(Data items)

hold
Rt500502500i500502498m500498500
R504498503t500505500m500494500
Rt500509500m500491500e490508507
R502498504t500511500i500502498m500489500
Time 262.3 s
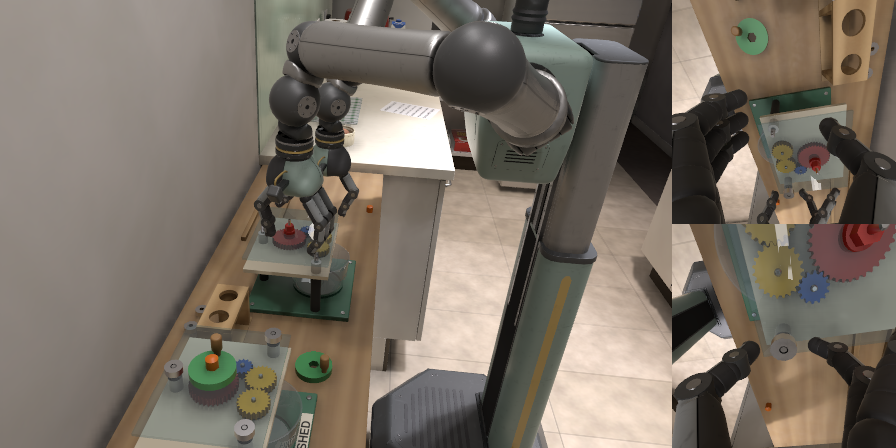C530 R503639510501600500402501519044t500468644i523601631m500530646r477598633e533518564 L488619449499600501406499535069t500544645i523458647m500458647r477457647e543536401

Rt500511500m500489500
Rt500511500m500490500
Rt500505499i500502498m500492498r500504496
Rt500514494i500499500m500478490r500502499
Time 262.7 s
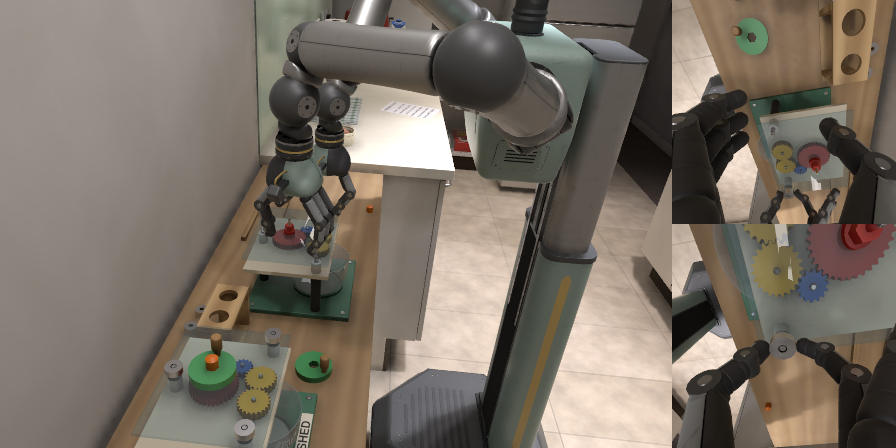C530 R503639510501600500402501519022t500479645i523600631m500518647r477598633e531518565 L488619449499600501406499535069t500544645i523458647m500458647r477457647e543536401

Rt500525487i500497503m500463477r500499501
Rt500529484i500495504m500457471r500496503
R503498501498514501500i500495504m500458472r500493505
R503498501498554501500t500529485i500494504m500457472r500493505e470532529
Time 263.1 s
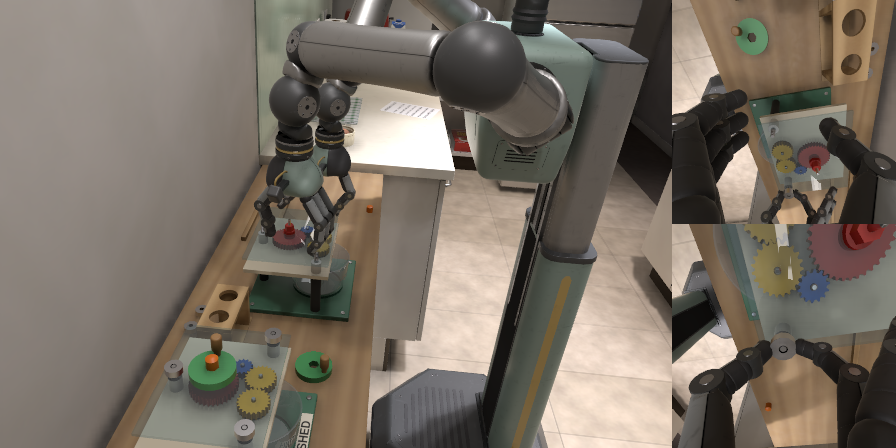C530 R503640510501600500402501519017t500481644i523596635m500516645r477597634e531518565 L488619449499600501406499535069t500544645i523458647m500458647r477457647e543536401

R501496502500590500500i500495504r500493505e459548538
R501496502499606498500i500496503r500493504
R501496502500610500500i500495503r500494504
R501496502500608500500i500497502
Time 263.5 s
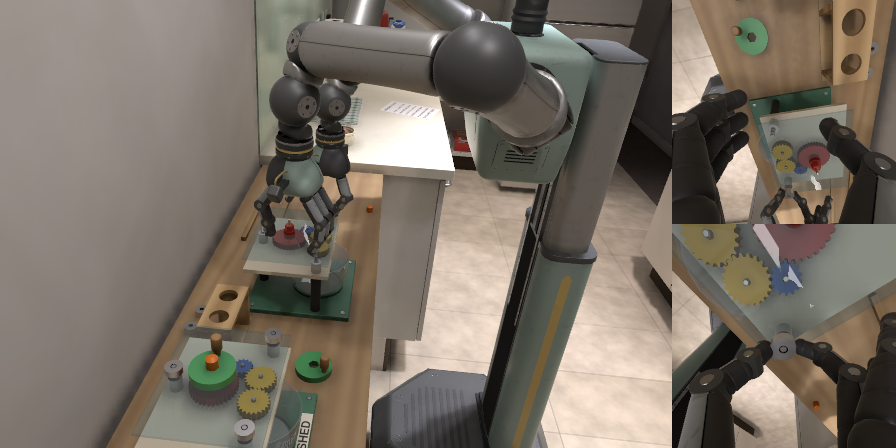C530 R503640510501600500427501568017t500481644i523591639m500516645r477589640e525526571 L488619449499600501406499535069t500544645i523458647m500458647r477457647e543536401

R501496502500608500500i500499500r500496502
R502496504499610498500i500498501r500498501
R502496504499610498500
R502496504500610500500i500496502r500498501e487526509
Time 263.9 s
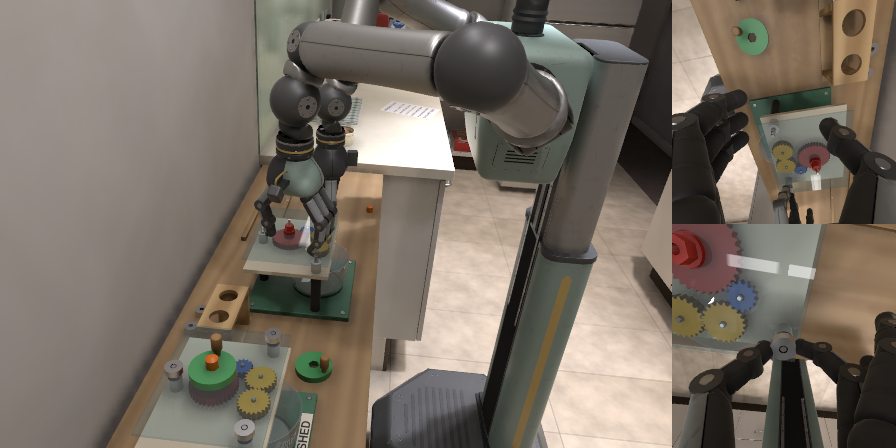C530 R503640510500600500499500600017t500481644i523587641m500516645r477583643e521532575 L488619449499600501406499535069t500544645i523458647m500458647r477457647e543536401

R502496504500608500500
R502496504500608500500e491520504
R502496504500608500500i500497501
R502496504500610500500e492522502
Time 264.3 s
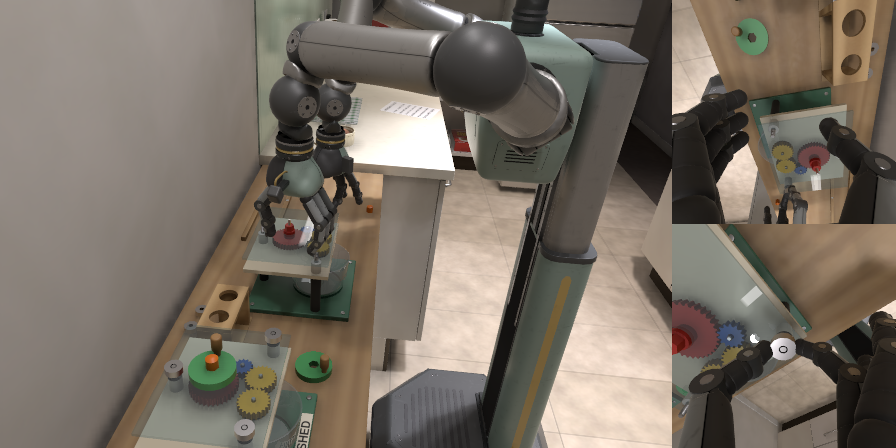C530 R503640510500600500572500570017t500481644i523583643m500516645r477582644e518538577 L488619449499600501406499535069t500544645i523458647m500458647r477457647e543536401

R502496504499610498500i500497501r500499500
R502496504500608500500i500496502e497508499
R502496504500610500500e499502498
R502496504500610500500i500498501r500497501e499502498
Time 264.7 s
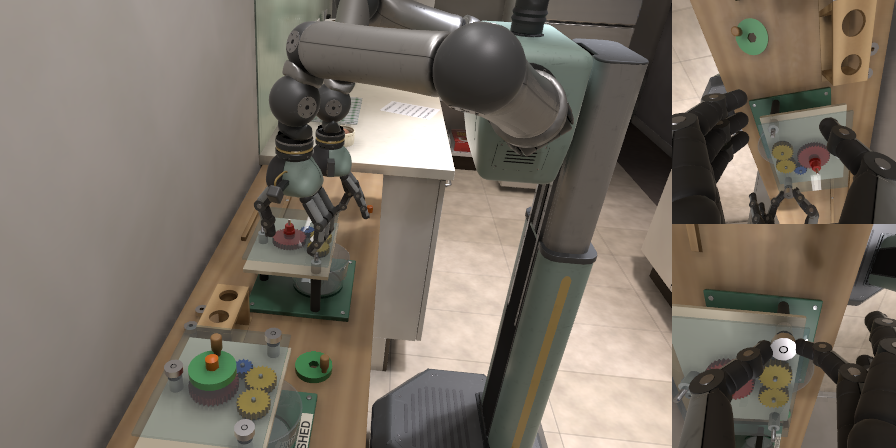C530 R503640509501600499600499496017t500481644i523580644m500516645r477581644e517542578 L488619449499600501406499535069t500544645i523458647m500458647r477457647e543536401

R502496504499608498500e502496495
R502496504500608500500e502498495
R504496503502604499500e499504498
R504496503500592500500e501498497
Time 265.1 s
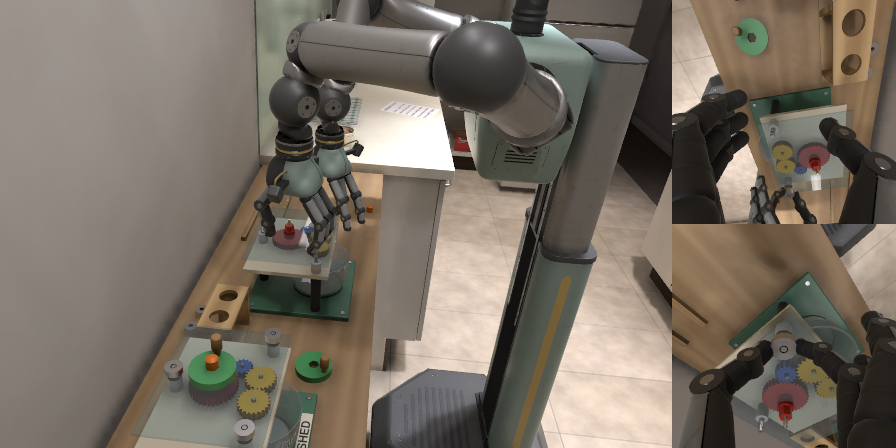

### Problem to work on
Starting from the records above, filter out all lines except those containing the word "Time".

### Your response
Time 262.3 s
Time 262.7 s
Time 263.1 s
Time 263.5 s
Time 263.9 s
Time 264.3 s
Time 264.7 s
Time 265.1 s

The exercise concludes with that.